Saturday, November 2, 2019

Ken Leistner on Powerlift Training (1982)

Doc Ken helps Jay Rosciglione mentally prep for an attempt.  


YES!




In last month's PLUSA there appeared an excerpted piece from Dr. Fred Hatfield's new book, Power Training, sure to be a classic. 

Most readers know a bit about Fred's background, his outstanding acccomplisments as a gymnast, physique man, Olympic lifter, powerlifter, and his PhD . . . truly an innovative and intelligent gentleman. 

Besides encouraging everyone to buy his book, which I'm sure will be phenomenal, I'd like everyone to again read his article "Heavy Training" from last month's issue.  

Here:
http://ditillo2.blogspot.com/2015/04/heavy-training-fred-hatfield-1982.html

As so many people pointed out, via letters and phone calls, Fred has said very much what I have been saying in this magazine for the last four years. Fred certainly has a stronger theoretical background than I do, but some  of his points are so clearly self evident truth that brief amplification will show the the light to some of you who have been floundering.

One of the most important things re: training, especially for competition, is the realization of genetic/hereditary limitations. The bottom line that most of us are never going to be truly great, in comparison to all the other guys out there. Hey, that's how it is, and because of this we can't look to the routines of the greats or name lifters and go through the same motions. 

If hard work and dedication were the only answers, any one of us could name ten guys in their area that should be National champion, but who have yet to reach Class I

The next point relates to time spent in training.
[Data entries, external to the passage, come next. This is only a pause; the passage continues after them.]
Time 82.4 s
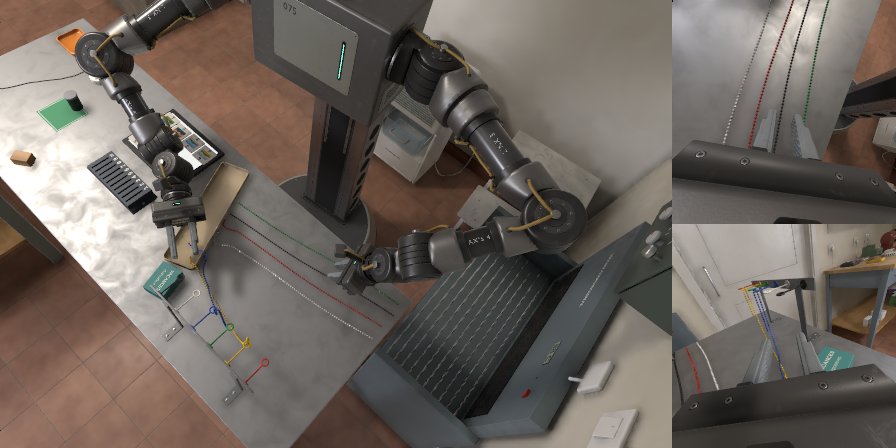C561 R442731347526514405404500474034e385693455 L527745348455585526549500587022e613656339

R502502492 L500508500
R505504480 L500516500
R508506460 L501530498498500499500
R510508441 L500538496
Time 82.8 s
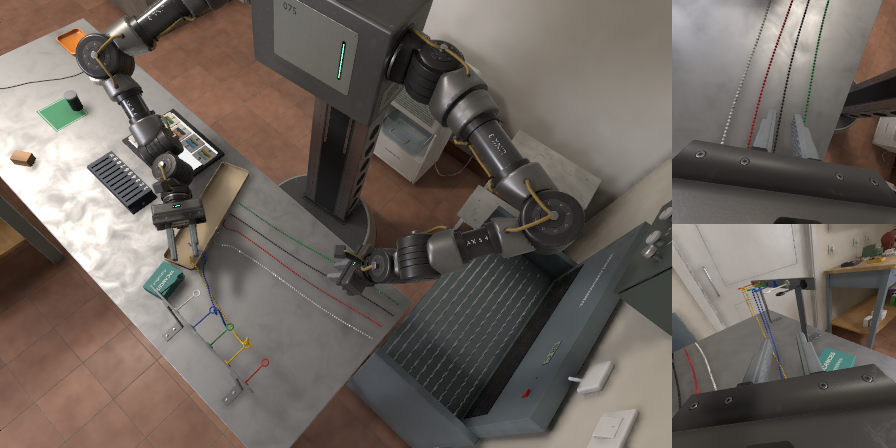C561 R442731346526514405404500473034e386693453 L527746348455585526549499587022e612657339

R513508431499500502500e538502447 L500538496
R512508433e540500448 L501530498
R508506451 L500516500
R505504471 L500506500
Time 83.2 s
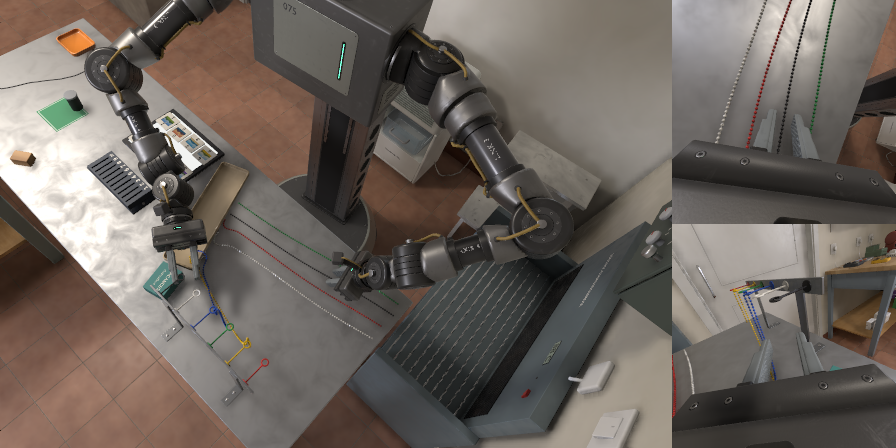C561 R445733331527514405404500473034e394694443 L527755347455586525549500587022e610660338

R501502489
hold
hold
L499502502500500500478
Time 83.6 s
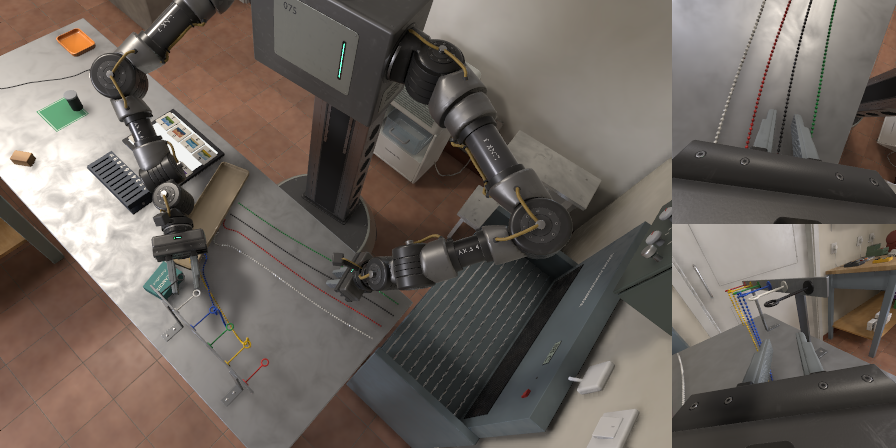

It's probably related to the American ethic of hard work: long hours equals success. But in the sport of powerlifting, rest and recuperation time, or perhaps, the avoidance of running down one's recuperative abilities to nothing, is possibly as important, or more important than the actual method of training. You don't grow or get stronger while you're lifting, but rather, while at rest, and it takes 48-72 hours for the body to make those biochemical changes necessary for increased gains in strength. 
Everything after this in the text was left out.